If I may digress for a moment, I would like to mention one
accomplishment of which I'm especially proud. Twenty years ago, I
became interested in the question of what is the simplest network
that is capable of exhibiting chaos. One would think that question
had long ago been asked and answered, but apparently not. I didn't
originally think of the question in that way, but rather I was
trying to find the simplest ordinary differential equation whose
solution is chaotic, and it was only in preparing this lecture that
I realized it was the same question. It has long been known that at
least three agents are required and that at least one of them must
be nonlinear, but I was able to show that only three feedback loops
are required and how they are arranged. Two years later Stefan Linz
and I found another equally simple arrangement, and both cases were
published in Physics Letters A.
Large nonlinear networks are appropriate models of a complex
adaptive system of the type that occur throughout nature, and much
has been learned recently about their behavior. In particular, they
are usually chaotic, although only weakly so, and thus they are
inherently unpredictable but sensitive to small changes in both the
state of the system and the parameters, and thus potentially easily
controllable.

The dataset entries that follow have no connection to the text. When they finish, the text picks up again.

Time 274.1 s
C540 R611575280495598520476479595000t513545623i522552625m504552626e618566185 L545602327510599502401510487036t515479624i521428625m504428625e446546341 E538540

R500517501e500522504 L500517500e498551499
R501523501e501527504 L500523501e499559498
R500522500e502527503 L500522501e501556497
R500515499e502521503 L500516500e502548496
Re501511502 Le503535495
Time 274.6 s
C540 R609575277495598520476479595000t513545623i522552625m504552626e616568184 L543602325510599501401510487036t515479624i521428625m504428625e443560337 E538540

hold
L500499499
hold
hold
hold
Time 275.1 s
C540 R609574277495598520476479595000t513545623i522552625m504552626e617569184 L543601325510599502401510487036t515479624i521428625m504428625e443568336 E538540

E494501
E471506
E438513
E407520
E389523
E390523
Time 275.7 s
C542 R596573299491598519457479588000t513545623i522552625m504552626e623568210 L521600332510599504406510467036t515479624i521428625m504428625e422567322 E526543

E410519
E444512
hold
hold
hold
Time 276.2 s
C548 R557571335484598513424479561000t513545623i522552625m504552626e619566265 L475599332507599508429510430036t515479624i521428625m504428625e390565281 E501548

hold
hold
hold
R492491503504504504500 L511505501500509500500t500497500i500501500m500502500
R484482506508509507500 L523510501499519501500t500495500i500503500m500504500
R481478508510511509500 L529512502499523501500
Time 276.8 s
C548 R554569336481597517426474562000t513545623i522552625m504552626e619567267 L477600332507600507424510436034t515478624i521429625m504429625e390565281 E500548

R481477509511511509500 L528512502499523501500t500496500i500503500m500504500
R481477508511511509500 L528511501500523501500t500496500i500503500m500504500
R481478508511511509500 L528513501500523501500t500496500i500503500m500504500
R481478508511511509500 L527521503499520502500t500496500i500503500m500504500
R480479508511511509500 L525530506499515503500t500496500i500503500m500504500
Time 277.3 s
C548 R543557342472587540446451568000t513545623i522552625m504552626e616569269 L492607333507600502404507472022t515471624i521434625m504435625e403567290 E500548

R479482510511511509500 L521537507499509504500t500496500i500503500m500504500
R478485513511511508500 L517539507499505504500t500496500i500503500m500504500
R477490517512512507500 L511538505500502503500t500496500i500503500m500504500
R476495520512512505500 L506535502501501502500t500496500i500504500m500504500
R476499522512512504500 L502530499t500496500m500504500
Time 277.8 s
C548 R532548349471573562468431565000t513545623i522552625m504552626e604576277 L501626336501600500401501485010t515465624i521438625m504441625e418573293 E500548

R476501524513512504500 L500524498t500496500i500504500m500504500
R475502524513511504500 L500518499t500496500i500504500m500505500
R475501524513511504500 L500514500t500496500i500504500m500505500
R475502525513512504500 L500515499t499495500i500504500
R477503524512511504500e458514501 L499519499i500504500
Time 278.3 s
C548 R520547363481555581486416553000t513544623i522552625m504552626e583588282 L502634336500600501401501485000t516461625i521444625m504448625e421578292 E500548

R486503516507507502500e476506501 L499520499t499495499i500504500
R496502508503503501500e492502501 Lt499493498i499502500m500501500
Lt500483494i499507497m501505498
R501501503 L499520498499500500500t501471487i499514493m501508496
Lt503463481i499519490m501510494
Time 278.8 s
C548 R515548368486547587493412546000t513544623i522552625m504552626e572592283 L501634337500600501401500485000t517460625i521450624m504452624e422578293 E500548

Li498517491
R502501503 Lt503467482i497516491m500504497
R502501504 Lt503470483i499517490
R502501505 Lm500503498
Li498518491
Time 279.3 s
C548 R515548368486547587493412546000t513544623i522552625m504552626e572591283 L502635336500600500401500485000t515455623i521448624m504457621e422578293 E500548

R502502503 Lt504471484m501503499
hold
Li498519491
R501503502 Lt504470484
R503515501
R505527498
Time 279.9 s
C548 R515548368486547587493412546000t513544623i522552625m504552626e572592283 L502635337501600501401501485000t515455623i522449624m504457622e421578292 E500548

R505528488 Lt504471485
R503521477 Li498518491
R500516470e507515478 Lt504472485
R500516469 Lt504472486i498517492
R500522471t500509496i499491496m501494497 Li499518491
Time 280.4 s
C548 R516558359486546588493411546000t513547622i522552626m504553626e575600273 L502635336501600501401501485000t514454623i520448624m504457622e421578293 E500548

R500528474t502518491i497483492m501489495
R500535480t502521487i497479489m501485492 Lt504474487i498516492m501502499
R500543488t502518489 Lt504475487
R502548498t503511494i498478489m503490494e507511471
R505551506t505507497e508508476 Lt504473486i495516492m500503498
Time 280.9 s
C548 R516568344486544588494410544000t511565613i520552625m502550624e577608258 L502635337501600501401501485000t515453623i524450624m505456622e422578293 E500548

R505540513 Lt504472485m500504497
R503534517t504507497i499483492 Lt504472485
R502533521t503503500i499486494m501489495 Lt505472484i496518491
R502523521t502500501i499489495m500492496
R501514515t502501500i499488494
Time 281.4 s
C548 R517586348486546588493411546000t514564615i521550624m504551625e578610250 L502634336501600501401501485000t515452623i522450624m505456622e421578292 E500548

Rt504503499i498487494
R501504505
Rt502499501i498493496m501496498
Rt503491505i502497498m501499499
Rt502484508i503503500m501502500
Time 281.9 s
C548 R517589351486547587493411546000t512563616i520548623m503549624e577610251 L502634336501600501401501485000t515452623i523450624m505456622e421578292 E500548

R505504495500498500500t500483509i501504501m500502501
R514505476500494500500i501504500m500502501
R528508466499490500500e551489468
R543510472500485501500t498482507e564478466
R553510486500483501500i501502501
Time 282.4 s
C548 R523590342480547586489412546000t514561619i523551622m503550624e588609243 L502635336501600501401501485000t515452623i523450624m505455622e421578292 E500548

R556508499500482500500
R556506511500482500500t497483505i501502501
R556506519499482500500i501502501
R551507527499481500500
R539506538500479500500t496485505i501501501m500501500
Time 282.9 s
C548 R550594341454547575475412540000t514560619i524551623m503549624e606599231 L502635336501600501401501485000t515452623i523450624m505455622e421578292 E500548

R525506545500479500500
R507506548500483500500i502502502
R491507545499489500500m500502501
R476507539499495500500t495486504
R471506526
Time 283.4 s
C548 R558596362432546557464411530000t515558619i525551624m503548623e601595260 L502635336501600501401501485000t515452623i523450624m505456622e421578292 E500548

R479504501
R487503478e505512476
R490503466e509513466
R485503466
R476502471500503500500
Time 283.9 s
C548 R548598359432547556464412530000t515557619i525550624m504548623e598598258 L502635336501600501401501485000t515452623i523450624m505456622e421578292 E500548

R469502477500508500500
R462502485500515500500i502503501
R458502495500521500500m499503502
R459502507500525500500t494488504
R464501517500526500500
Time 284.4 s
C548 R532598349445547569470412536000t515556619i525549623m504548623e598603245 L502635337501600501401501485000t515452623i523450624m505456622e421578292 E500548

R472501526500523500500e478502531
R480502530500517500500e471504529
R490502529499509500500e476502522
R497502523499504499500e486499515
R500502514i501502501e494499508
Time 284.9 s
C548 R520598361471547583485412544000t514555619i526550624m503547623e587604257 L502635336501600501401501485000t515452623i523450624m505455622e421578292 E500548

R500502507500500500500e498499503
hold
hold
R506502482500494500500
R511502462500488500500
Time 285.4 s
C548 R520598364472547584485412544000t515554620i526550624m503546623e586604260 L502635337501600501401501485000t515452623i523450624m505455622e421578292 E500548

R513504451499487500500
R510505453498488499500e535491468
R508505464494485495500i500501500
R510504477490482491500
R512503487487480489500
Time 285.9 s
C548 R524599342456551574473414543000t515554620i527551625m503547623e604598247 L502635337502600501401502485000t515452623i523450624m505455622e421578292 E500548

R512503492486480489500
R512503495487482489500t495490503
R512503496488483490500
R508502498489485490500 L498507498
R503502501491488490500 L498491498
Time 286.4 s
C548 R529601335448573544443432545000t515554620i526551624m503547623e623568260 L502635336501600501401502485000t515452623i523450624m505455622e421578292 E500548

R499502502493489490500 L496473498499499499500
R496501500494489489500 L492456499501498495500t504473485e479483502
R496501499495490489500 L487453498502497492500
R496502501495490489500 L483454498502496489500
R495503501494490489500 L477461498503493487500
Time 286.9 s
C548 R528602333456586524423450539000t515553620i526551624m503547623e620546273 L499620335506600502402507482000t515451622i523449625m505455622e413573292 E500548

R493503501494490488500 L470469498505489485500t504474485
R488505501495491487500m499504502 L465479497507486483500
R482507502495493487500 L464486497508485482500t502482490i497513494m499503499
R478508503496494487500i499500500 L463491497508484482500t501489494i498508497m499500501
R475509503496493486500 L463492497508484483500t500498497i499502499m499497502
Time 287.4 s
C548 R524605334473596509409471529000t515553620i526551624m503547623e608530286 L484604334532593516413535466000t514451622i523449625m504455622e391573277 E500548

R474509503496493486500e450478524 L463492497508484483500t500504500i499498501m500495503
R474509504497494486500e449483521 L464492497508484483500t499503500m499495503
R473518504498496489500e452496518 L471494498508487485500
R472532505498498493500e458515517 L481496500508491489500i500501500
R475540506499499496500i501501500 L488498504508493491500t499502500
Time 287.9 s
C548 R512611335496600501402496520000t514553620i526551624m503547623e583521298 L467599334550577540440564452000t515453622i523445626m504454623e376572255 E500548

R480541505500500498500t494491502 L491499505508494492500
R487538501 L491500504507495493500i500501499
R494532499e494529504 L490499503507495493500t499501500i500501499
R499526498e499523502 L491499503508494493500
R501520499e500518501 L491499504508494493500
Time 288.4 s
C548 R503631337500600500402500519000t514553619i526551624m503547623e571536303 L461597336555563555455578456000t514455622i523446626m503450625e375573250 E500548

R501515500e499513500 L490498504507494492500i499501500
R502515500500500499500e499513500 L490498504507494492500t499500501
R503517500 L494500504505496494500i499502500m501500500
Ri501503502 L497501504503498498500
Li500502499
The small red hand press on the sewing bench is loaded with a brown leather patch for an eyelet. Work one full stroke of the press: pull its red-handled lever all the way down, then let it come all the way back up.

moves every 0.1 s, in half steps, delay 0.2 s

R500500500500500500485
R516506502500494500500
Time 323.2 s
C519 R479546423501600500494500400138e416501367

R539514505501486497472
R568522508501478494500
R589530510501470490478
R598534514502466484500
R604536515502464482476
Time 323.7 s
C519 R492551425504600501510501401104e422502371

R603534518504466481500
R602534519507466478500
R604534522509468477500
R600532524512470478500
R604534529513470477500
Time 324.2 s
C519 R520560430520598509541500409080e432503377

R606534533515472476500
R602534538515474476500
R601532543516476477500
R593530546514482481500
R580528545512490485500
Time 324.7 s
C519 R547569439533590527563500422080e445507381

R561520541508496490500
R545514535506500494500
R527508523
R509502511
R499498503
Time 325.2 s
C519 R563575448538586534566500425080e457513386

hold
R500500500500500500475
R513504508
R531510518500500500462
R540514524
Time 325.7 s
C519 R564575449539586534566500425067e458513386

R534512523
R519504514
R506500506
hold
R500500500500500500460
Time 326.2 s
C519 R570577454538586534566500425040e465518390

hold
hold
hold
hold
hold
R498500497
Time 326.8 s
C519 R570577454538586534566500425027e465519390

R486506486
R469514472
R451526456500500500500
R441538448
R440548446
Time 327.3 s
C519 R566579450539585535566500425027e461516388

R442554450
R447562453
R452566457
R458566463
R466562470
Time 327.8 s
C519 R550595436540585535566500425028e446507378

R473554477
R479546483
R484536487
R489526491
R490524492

More interestingly, such systems can self-organize,
adapt, and learn -- qualities we normally associate with human
intelligence, but that are observed in physical systems as well.
Witness the organization of the Universe into galaxies and stars and
planets that ultimate gave rise to life on Earth.
We have heard many speakers over the years make dire predictions,
especially regarding the climate and the ecology, but I am more
optimistic than most about our future for five fundamental reasons:
Whether it's fusion reactors, geoengineering, vastly improved
batteries, halting of the aging process, memory implants,
de-extinction, or some other game changer, things may get worse
before they get better, but humans are enormously ingenious and
adaptable and will rise to the challenge of averting disaster.
- Negative feedback is at least as common as positive feedback,
and it tends to regulate many processes.
- Most nonlinearities are beneficial, putting inherent limits on
the growth of deleterious effects.
- Complex dynamical systems self-organize to optimize their
- Chaotic systems are sensitive to small changes, making
prediction difficult, but facilitating control.
- Our knowledge and technology will continue to advance, meaning
that new solutions to problems will be developed as they are
needed or, more likely, soon thereafter in response to the need.
This is not a prediction that our problems will vanish or an
argument for ignoring them. On the contrary, our choices and actions
are the means by which society will reorganize to become even better
in the decades to follow, albeit surely not a Utopia.